Roads? Where we’re going we don’t need… roads!

What? How is this possible? We didn’t know if a broader incident was happening or if this was an isolated occurrence. We initiated a major incident and began investigating. Due to a sufficient data-retention policy, we were able to look back in time over a week in our datasets to determine what exactly happened and what impact it had.

Our investigation uncovered that four of our API hosts were only responding with either a 401 or 500 response during this time. Our alerting didn’t trigger, since our SLI did not cover 401 responses. Previously, 401 errors were a regular enough occurrence that they were considered background noise and a failure mode where 100% of host responses were 401 errors had never been encountered. Typically, 401 errors don’t generate enough of a good signal-to-noise ratio that they help us detect issues on our side.

The Problem

On April 16, we initiated a database migration that was not applied immediately. Normally, our automated deploy process will pause deployments when a migration is pending. However, in this case, a new deployment was still somehow published.
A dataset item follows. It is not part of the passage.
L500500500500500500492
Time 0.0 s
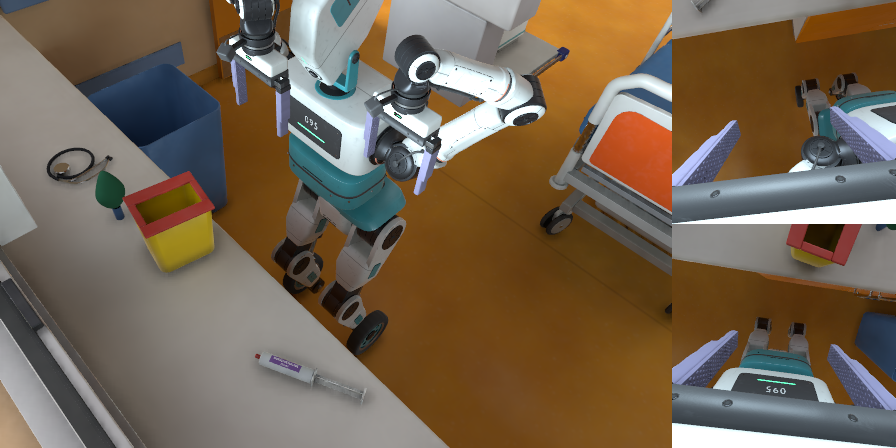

Having a newly deployed binary meant that any new hosts created as part of an autoscaling group would get the new build.

Once these new hosts spun up, they attempted to query for new API keys to authenticate incoming traffic. Outgoing queries from this new build contained a new column that’s supposed to be created via a database migration–the one that had not run yet. These new hosts requested a column that didn’t exist, so a 500 error got thrown on the first attempt.
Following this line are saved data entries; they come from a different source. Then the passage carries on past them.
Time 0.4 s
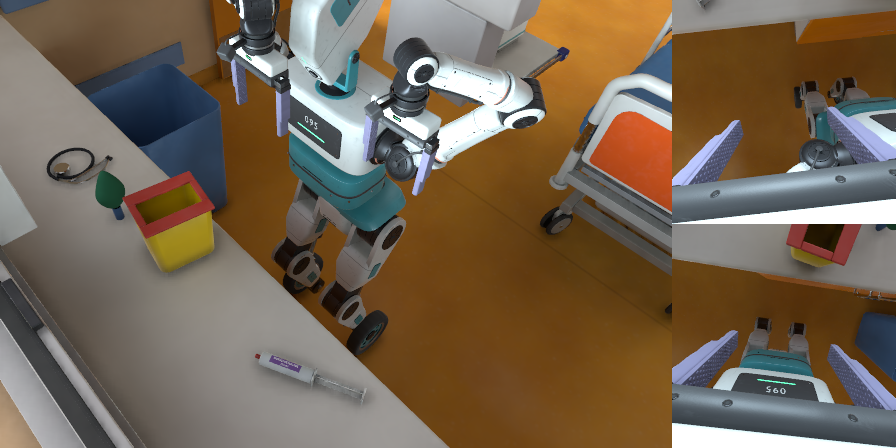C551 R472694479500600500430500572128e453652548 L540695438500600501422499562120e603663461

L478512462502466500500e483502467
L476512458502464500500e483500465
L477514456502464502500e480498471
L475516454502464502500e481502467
doug 4:23 PM (Slack unfurl of Honeycomb query results.) Bingo. doug 4:24 PM Error 1054: Unknown column 'teams.ratelimit_email_last_sent' in 'field list'

Honeycomb query results showing high count of the error message: Error 1054: Unknown column 'teams.ratelimit_email_last_sent' in 'field list' on specific build IDs

A small number of 500 errors occurred due to the database rejecting bad requests. However, because only four new hosts spun up during this time, the volume of 500 errors wasn’t enough to trigger any of our self-healing mechanisms.

doug 4:42 PM So, I think that one issue here is if the cache gets an error on fill, it will cache the fact that there was an error, but NOT return the error again if you try to fetched the cached error. (link to line of code in github.) So we DID return a 500 on the failed cache fill: (link to honeycomb dogfood trace.) But not on subsequent requests to get the value. travis 4:48 PM oh, it’s here, plain as day: (blockquote) # skip the check on firstboot, when no migrations exist yet

Then an expected behavior was triggered. After the initial bad request, the hosts wait for a retry interval. After the interval, the caching mechanism we use to store API keys would still not have the needed key. What we expected was to see the cache return a null error. However, the cache returned null responses with no error. The cache returned a null value from having failed the query, but it wasn’t considered an error. That gave the new hosts a null key and caused them to return 401 responses, as the API key was missing.

doug 4:26 PM I am assuming the migration ran at 12:08PM when the errors stop? travis 4:28 PM shared message from infra-bot posted in #ops channel on April 16th production database migrations started by travis travis 4:28 yup

These hosts continued to generate 401 errors until the database migration applied. Once the migration was complete, the new hosts were able to query the database again. This allowed them to retrieve the correct API key, authenticate requests, and start serving traffic again.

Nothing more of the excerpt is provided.